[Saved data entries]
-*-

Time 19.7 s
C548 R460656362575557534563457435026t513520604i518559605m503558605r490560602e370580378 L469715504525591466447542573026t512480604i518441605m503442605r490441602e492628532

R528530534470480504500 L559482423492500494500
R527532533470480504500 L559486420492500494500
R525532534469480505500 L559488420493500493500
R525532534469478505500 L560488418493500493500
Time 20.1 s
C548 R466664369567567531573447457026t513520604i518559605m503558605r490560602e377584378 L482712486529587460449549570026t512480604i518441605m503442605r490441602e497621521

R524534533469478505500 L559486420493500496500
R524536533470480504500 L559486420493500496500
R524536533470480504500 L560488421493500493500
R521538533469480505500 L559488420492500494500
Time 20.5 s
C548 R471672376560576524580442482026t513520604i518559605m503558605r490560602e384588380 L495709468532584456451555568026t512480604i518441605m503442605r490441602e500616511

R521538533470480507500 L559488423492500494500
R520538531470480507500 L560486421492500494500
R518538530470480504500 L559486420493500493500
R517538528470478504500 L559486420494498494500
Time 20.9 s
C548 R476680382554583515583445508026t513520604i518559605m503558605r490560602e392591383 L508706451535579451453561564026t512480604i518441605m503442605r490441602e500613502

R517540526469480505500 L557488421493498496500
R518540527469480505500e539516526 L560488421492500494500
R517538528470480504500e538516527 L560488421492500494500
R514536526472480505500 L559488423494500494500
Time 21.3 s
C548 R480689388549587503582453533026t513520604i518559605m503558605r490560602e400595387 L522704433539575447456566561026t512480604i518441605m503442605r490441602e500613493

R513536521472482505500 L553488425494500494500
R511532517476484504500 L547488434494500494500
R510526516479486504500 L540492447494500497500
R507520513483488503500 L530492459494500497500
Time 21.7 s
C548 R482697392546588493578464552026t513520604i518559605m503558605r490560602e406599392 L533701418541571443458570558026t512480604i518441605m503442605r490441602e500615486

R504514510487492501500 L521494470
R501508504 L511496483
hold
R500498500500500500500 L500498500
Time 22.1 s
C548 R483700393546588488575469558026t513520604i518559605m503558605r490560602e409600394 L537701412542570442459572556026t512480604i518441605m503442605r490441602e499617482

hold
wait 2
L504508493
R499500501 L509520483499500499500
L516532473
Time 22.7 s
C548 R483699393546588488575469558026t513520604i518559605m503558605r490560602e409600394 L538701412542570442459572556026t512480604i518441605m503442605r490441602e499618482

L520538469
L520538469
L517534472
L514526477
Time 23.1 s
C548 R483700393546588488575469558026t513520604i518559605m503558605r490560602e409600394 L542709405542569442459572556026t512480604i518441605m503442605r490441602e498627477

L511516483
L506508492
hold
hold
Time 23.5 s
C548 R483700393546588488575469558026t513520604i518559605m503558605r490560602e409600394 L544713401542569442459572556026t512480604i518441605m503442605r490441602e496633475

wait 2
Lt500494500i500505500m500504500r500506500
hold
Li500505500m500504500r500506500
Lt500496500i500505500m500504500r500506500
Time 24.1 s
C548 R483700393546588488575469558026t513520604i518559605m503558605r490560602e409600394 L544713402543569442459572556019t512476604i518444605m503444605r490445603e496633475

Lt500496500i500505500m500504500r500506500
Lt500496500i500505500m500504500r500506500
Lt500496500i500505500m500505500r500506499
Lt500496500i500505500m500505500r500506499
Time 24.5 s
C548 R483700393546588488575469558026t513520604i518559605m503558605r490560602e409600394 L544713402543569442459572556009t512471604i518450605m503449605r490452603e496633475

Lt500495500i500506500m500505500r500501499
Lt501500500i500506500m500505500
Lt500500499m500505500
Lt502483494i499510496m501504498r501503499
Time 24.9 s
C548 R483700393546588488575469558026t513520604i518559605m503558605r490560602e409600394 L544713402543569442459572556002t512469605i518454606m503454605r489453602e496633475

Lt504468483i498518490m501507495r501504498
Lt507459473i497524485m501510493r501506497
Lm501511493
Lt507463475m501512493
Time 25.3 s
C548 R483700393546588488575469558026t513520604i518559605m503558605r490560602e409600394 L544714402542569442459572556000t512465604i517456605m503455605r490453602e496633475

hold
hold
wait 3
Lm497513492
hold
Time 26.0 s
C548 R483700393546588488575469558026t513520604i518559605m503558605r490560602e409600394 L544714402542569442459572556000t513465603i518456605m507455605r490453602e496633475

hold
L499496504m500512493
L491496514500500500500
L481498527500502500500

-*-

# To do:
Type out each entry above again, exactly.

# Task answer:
Time 19.7 s
C548 R460656362575557534563457435026t513520604i518559605m503558605r490560602e370580378 L469715504525591466447542573026t512480604i518441605m503442605r490441602e492628532

R528530534470480504500 L559482423492500494500
R527532533470480504500 L559486420492500494500
R525532534469480505500 L559488420493500493500
R525532534469478505500 L560488418493500493500
Time 20.1 s
C548 R466664369567567531573447457026t513520604i518559605m503558605r490560602e377584378 L482712486529587460449549570026t512480604i518441605m503442605r490441602e497621521

R524534533469478505500 L559486420493500496500
R524536533470480504500 L559486420493500496500
R524536533470480504500 L560488421493500493500
R521538533469480505500 L559488420492500494500
Time 20.5 s
C548 R471672376560576524580442482026t513520604i518559605m503558605r490560602e384588380 L495709468532584456451555568026t512480604i518441605m503442605r490441602e500616511

R521538533470480507500 L559488423492500494500
R520538531470480507500 L560486421492500494500
R518538530470480504500 L559486420493500493500
R517538528470478504500 L559486420494498494500
Time 20.9 s
C548 R476680382554583515583445508026t513520604i518559605m503558605r490560602e392591383 L508706451535579451453561564026t512480604i518441605m503442605r490441602e500613502

R517540526469480505500 L557488421493498496500
R518540527469480505500e539516526 L560488421492500494500
R517538528470480504500e538516527 L560488421492500494500
R514536526472480505500 L559488423494500494500
Time 21.3 s
C548 R480689388549587503582453533026t513520604i518559605m503558605r490560602e400595387 L522704433539575447456566561026t512480604i518441605m503442605r490441602e500613493

R513536521472482505500 L553488425494500494500
R511532517476484504500 L547488434494500494500
R510526516479486504500 L540492447494500497500
R507520513483488503500 L530492459494500497500
Time 21.7 s
C548 R482697392546588493578464552026t513520604i518559605m503558605r490560602e406599392 L533701418541571443458570558026t512480604i518441605m503442605r490441602e500615486

R504514510487492501500 L521494470
R501508504 L511496483
hold
R500498500500500500500 L500498500
Time 22.1 s
C548 R483700393546588488575469558026t513520604i518559605m503558605r490560602e409600394 L537701412542570442459572556026t512480604i518441605m503442605r490441602e499617482

hold
wait 2
L504508493
R499500501 L509520483499500499500
L516532473
Time 22.7 s
C548 R483699393546588488575469558026t513520604i518559605m503558605r490560602e409600394 L538701412542570442459572556026t512480604i518441605m503442605r490441602e499618482

L520538469
L520538469
L517534472
L514526477
Time 23.1 s
C548 R483700393546588488575469558026t513520604i518559605m503558605r490560602e409600394 L542709405542569442459572556026t512480604i518441605m503442605r490441602e498627477

L511516483
L506508492
hold
hold
Time 23.5 s
C548 R483700393546588488575469558026t513520604i518559605m503558605r490560602e409600394 L544713401542569442459572556026t512480604i518441605m503442605r490441602e496633475

wait 2
Lt500494500i500505500m500504500r500506500
hold
Li500505500m500504500r500506500
Lt500496500i500505500m500504500r500506500
Time 24.1 s
C548 R483700393546588488575469558026t513520604i518559605m503558605r490560602e409600394 L544713402543569442459572556019t512476604i518444605m503444605r490445603e496633475

Lt500496500i500505500m500504500r500506500
Lt500496500i500505500m500504500r500506500
Lt500496500i500505500m500505500r500506499
Lt500496500i500505500m500505500r500506499
Time 24.5 s
C548 R483700393546588488575469558026t513520604i518559605m503558605r490560602e409600394 L544713402543569442459572556009t512471604i518450605m503449605r490452603e496633475

Lt500495500i500506500m500505500r500501499
Lt501500500i500506500m500505500
Lt500500499m500505500
Lt502483494i499510496m501504498r501503499
Time 24.9 s
C548 R483700393546588488575469558026t513520604i518559605m503558605r490560602e409600394 L544713402543569442459572556002t512469605i518454606m503454605r489453602e496633475

Lt504468483i498518490m501507495r501504498
Lt507459473i497524485m501510493r501506497
Lm501511493
Lt507463475m501512493
Time 25.3 s
C548 R483700393546588488575469558026t513520604i518559605m503558605r490560602e409600394 L544714402542569442459572556000t512465604i517456605m503455605r490453602e496633475

hold
hold
wait 3
Lm497513492
hold
Time 26.0 s
C548 R483700393546588488575469558026t513520604i518559605m503558605r490560602e409600394 L544714402542569442459572556000t513465603i518456605m507455605r490453602e496633475

hold
L499496504m500512493
L491496514500500500500
L481498527500502500500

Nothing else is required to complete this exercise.